I remember it happening over and over again. I even remember once, the CIO walking in and asking why the Internet WAFs weren't functioning correctly, and explicitly asking whose fault it was. His goal was to make a scene in front of around 30 or 40 engineers. You probably guessed that this was not during my time at Wayfair, this was at a job I had about 10 years ago. Thankfully no one got fired, but the scenario stuck with me and I'll always remember the bad taste left in everyone's mouth.

It was a very tough environment to be innovative in, nobody wanted to be the reason a customer couldn't access an application. Moving to a culture that was truly blameless was something I'd never experienced before, and that’s what really opened up my eyes to what is possible. Everyone was focused on writing code that was creative and impactful, and that they truly believed would have a positive impact on the project they were working on. These efforts would cause outages, they would take systems down, and they would even sometimes lead to our website going down. The magic that this culture brought was driven by the fact that these outages created opportunities for us to improve our systems.

If engineers ever managed to deploy code that did really impact our systems, it was very easy to ask for help and get feedback on how to become a better engineer, as well as make our platforms more resilient. I remember sitting in a meeting with one of the co-founders, we were talking about how it was going to take us about six months to be ready to expand our platform to become a truly hybrid cloud, bursting into the public cloud when we had traffic overages. He was attentively listening to the whole conversation. There were plenty of engineering leaders in the room, and by the time we were done discussing he interrupted and asked a simple question… This question resonated with me and with a lot of other people in the room, it was the reason a lot of us were driven and motivated by working at Wayfair. It was a real indicator of the culture they had built, and the willingness to innovate and to move fast and break things.

The question Steve asked at the time was very simple; ‘why can't we get this done in 2 months?’.
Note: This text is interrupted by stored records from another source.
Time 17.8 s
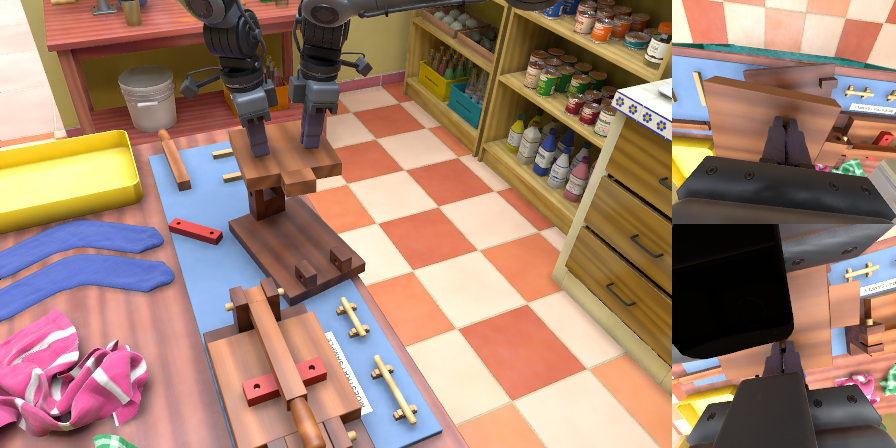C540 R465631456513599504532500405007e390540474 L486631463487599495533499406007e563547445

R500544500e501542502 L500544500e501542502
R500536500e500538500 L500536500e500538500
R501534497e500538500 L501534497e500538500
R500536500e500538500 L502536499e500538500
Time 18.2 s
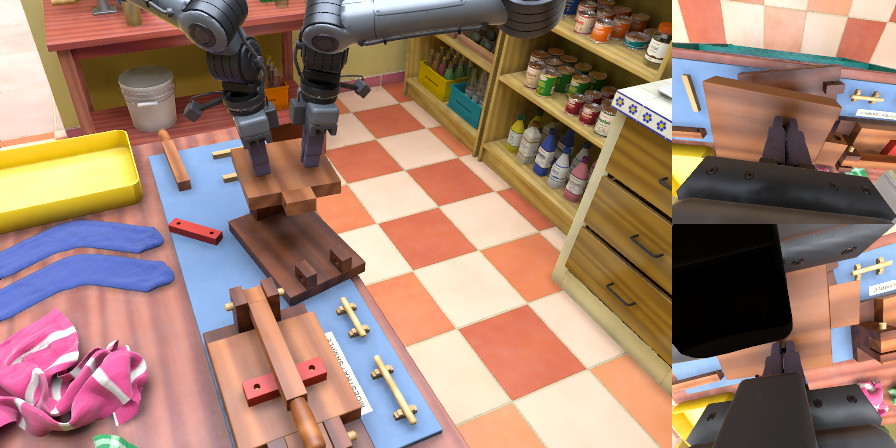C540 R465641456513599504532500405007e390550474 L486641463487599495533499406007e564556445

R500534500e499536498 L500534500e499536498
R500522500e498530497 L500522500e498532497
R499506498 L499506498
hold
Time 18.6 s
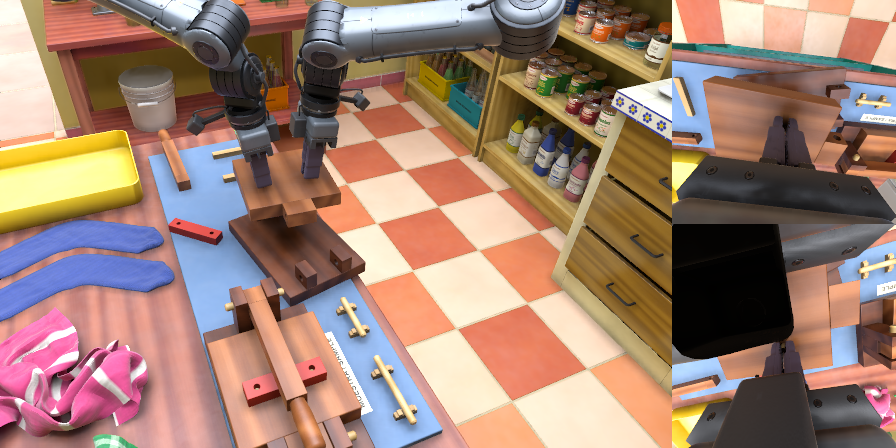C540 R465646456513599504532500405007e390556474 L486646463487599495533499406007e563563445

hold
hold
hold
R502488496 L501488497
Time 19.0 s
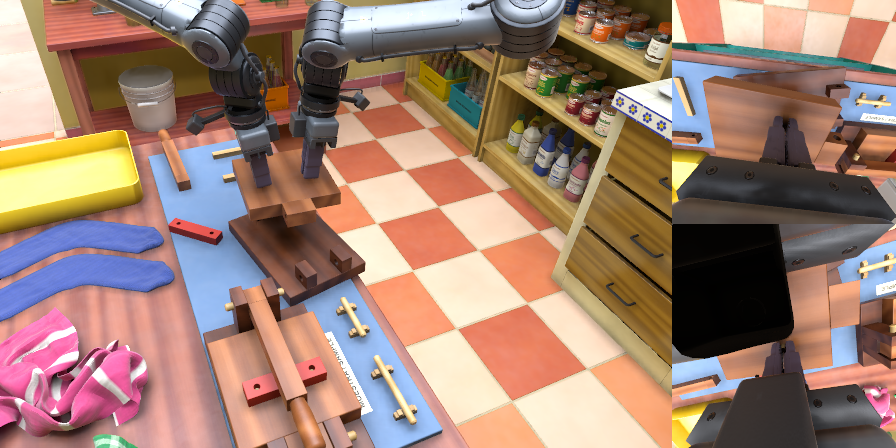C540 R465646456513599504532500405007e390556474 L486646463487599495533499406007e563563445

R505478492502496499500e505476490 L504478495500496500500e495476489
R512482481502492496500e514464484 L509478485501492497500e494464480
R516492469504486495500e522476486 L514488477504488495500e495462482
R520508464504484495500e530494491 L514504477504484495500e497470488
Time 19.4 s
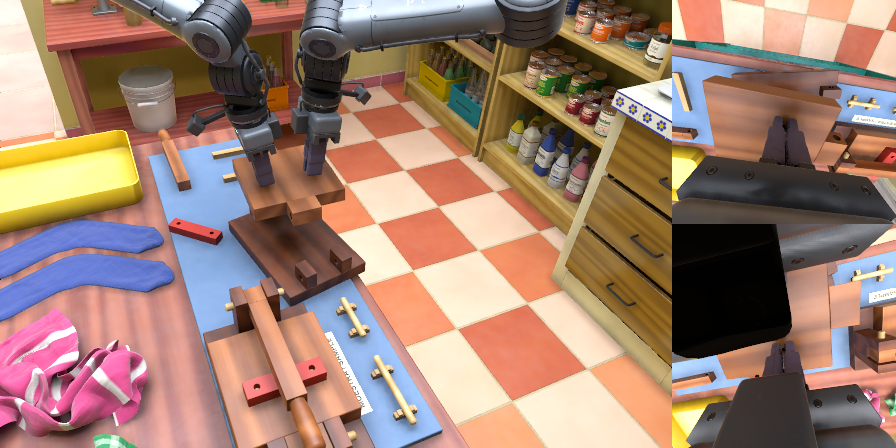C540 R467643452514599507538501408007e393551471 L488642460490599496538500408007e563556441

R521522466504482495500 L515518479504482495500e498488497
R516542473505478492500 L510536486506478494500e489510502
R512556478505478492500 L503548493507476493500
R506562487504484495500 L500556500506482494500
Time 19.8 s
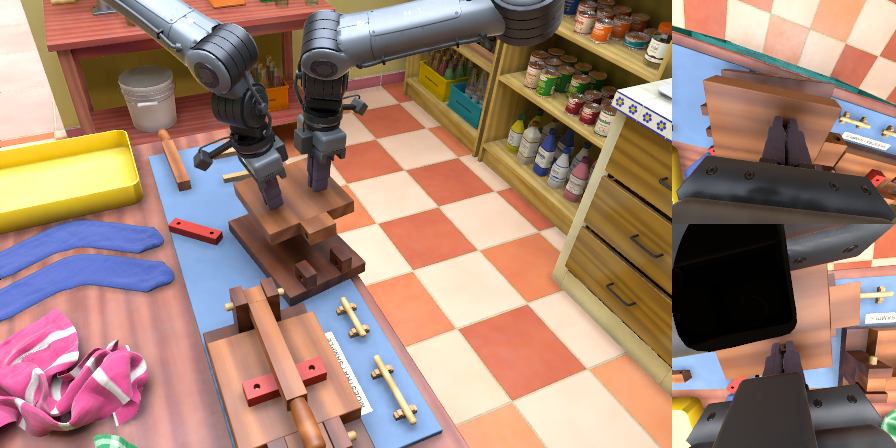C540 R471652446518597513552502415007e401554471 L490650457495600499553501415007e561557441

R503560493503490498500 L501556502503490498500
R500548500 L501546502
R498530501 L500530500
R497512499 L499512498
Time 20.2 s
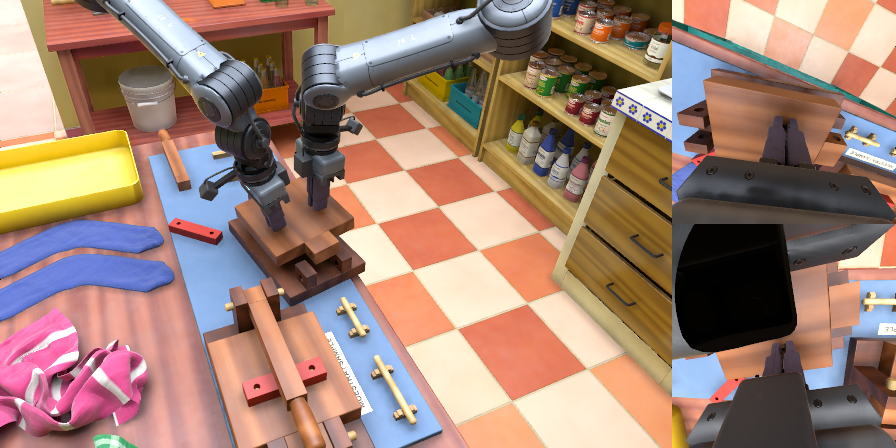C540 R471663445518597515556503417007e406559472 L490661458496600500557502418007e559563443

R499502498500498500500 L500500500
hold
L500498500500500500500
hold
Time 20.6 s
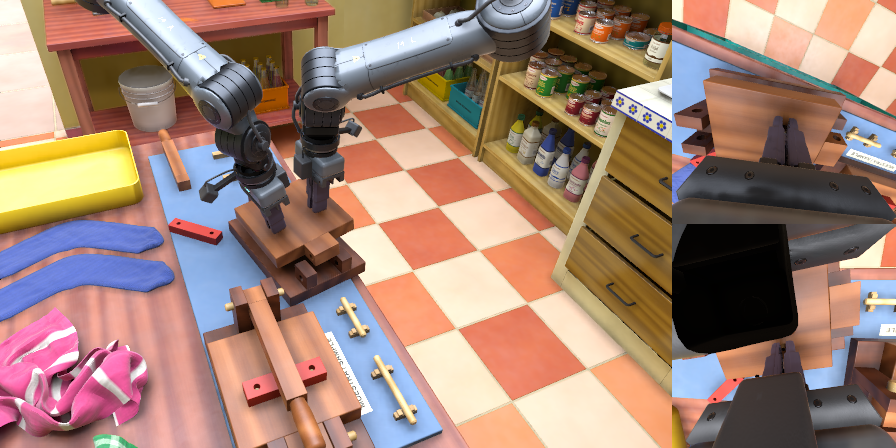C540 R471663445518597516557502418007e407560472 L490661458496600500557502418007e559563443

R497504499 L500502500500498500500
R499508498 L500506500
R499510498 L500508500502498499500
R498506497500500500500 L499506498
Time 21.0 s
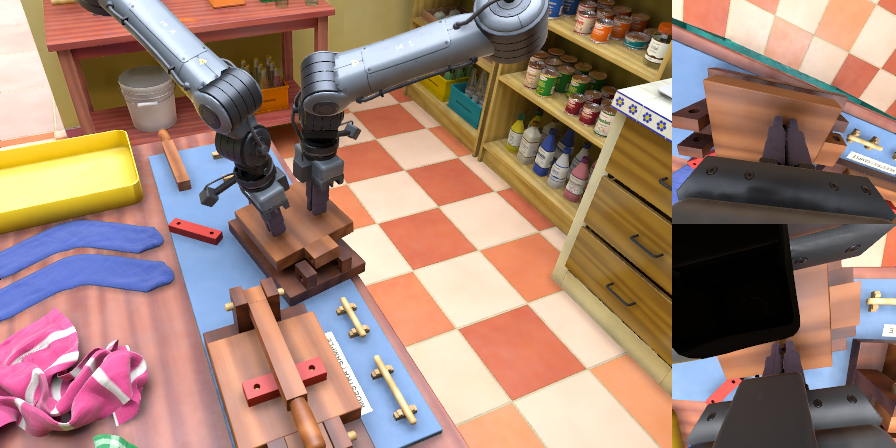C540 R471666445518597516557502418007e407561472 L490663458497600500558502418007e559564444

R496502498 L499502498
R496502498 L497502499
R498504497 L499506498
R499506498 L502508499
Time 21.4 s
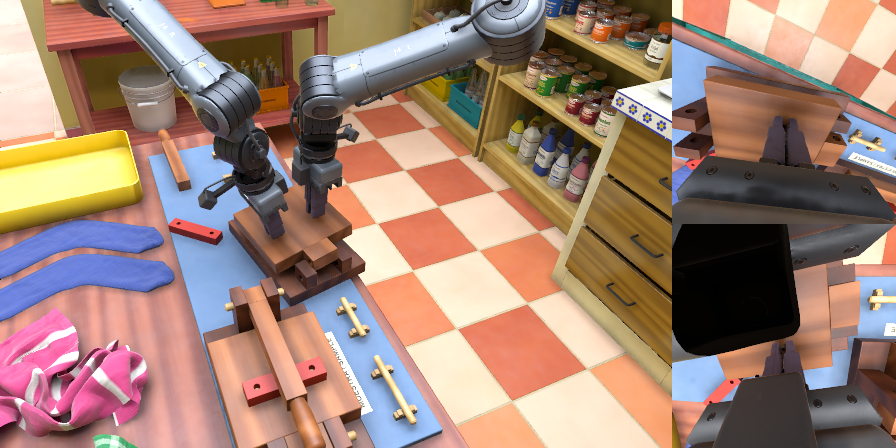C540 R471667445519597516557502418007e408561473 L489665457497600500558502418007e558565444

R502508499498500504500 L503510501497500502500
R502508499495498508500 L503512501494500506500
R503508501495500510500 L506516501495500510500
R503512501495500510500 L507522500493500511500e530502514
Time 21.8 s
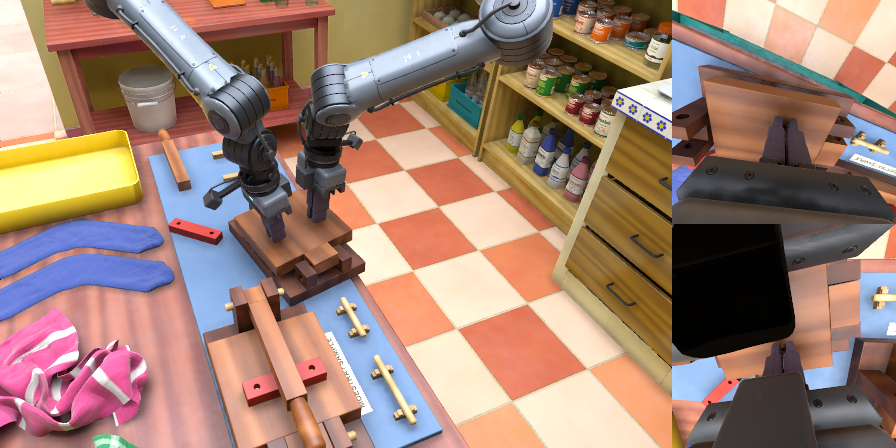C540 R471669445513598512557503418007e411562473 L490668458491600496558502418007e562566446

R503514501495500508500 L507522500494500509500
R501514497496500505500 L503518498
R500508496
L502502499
The real reason for that timeline was not that we didn't have enough engineers, or that we didn't have enough time to make sure that it worked. It was because we took our time planning and preparing to make sure that we to avoided any outages or downtime when we actually went to make this change. The question Steve asked really painted a picture of a willingness to take risks, and to potentially break things when we made this move. It was openly discussed that trying to rush things in 2 months is likely to take our website down multiple times. The response to that was very positive, reassuring the team that we will make mistakes at the cost of innovation and remain a leader in our industry - that's how we operate here.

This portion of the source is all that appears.